6 de maio de 2009

O ideal estético Kitsch, de Milan Kundera




Retirado de "A Insustentável Leveza do Ser", de Milan Kundera.
Sexta Parte: A Grande Marcha, 5:

"O debate entre os que afirmam que o universo foi criado por Deus e aqueles que pensam que o universo apareceu por si mesmo implica coisas que vão além de nossa compreensão e experiência. Muito mais real é a diferença entre aqueles que contestam a existência tal como foi dada ao homem (pouco importa como e por quem) e aqueles que aderem a ela sem reservas.

Por detrás de todas as crenças européias, sejam religiosas ou políticas, está o primeiro capítulo do Gênese, a ensinar que o mundo foi criado como devia ser, que o ser humano é bom e que, portanto, deve procriar. Chamemos essa crença fundamental de acordo categórico com o ser.

Se, ainda recentemente, a palavra merda era substituída nos livros por reticências, isso não se devia a razões morais. Afinal de contas, não se pode considerar que a merda seja imoral! A objeção à merda é de ordem metafísica. Defecar é dar uma prova cotidiana do caráter inaceitável da Criação. Das duas uma: ou a merda é aceitável (e, nesse caso, não precisamos nos trancar no banheiro), ou Deus nos criou de maneira inadmissível.

Segue-se que o acordo categórico com o ser tem por ideal um mundo no qual a merda é negada e no qual cada um de nós se comporta como se ela não existisse. Esse ideal estético se chama kitsch.

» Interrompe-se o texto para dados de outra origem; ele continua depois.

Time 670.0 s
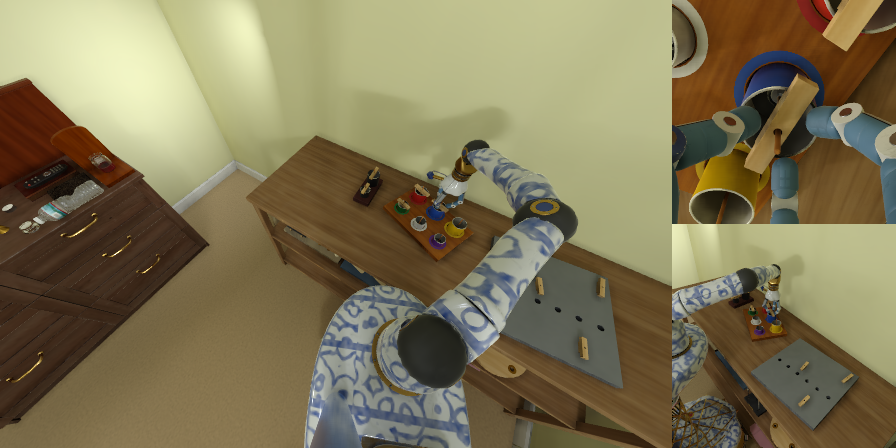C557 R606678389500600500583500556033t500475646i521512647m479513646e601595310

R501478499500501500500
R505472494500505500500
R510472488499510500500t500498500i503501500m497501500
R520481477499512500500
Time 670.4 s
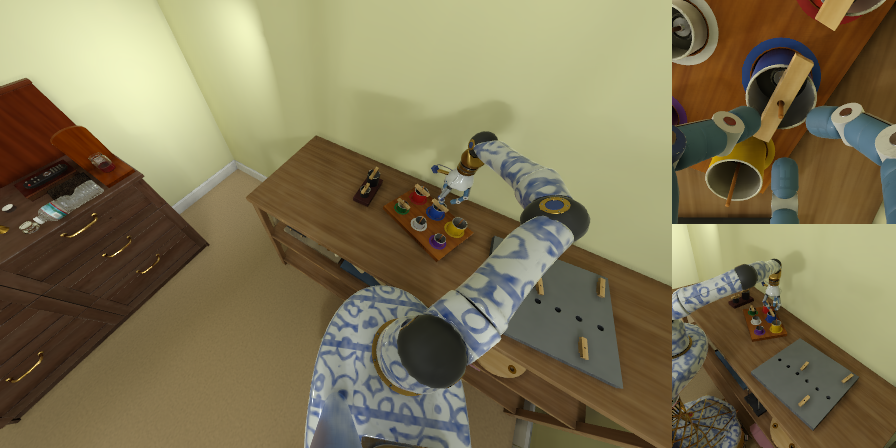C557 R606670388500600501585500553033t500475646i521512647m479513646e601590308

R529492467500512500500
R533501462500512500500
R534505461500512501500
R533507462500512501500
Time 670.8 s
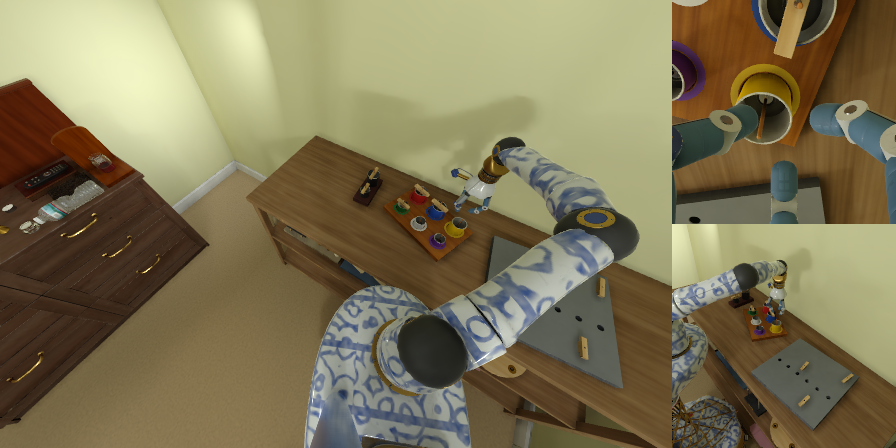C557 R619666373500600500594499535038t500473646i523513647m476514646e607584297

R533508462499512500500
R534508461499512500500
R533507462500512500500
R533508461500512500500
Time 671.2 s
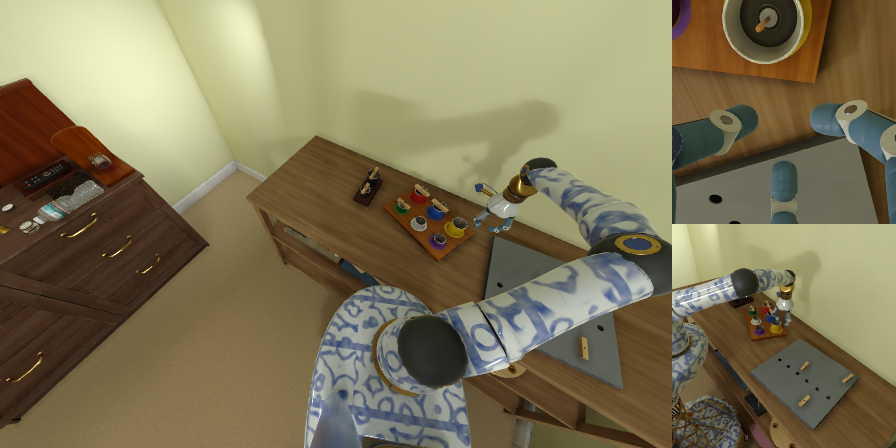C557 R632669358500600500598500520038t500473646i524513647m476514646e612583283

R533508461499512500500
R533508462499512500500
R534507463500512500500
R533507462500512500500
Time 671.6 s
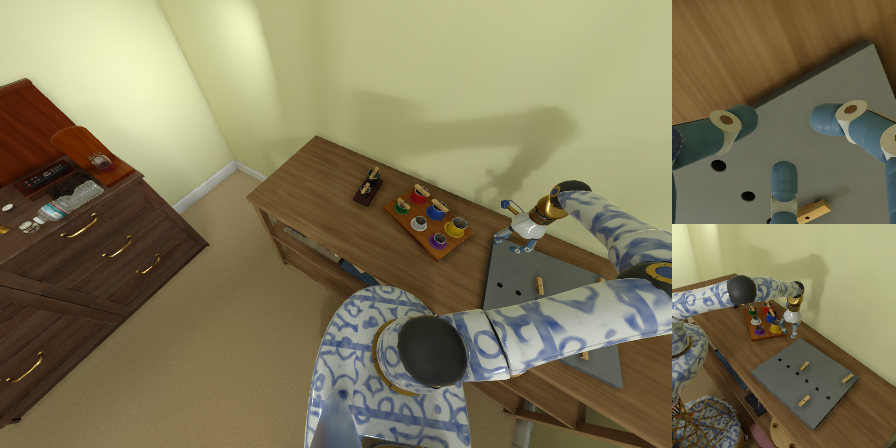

Esta é uma palavra alemã que apareceu em meados do sentimental século XIX e que, em seguida, se espalhou por todas as línguas. O uso repetido da palavra dez com que se apagasse seu sentido metafísico original: em essência, o kitsch é a negação absoluta da merda; tanto no sentido literal, quanto no sentido figurado: o kitsch exclui de seu campo visual tudo que a existência humana tem de essencialmente inaceitável."

8:

"A fraternidade entre todos os homens não poderá nunca ter outra base senão o kitsch."

9:

"O kitsch é o ideal estético de todos os homens políticos, de todos os partidos e movimentos políticos. (...)

12:

"Nenhum de nós é sobre-humano a ponto de poder escapar completamente ao kitsch. Por maior que seja nosso desprezo por ele, o kitsch faz parte da condição humana."

29:

(fala-se sobre inscrições em tumbas, e o que resta após a morte)
"Antes de sermos esquecidos, seremos transformados em kitsch. O kitsch é a estação intermediária entre o ser e o esquecimento."